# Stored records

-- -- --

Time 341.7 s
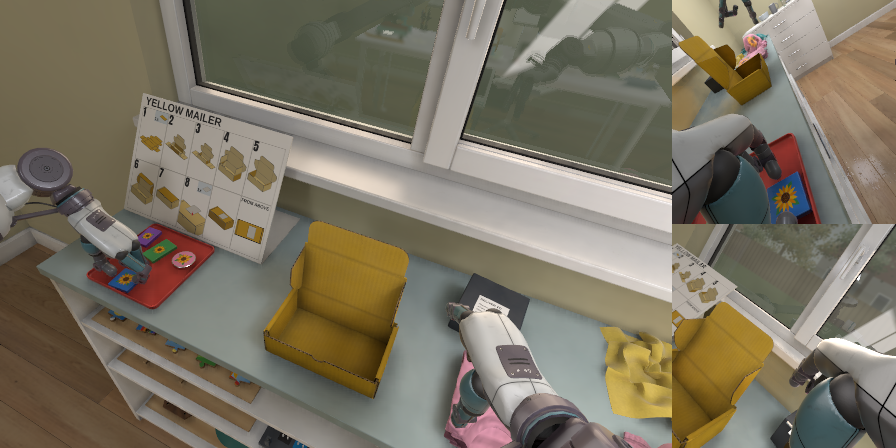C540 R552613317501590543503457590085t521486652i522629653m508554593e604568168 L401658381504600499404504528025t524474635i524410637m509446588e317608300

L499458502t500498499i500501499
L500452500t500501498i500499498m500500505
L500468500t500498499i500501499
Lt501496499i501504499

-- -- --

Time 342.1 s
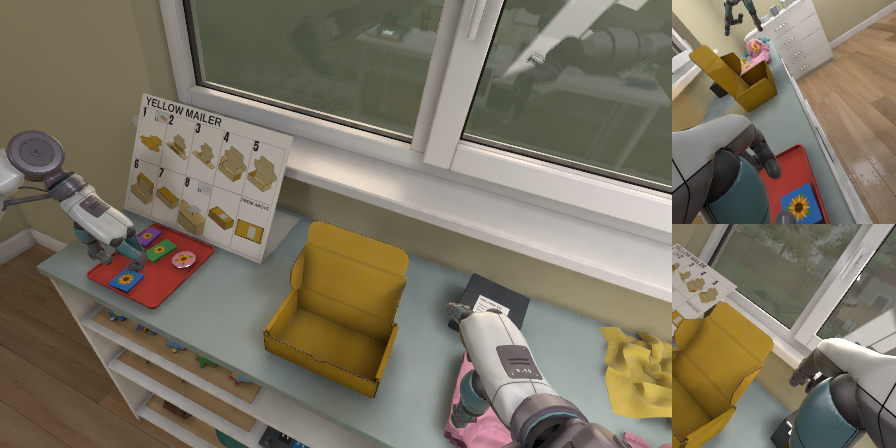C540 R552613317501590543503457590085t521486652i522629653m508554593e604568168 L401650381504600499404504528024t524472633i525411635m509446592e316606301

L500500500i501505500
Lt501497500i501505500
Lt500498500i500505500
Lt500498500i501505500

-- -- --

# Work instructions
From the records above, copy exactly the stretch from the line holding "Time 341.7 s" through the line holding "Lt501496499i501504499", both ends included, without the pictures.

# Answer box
Time 341.7 s
C540 R552613317501590543503457590085t521486652i522629653m508554593e604568168 L401658381504600499404504528025t524474635i524410637m509446588e317608300

L499458502t500498499i500501499
L500452500t500501498i500499498m500500505
L500468500t500498499i500501499
Lt501496499i501504499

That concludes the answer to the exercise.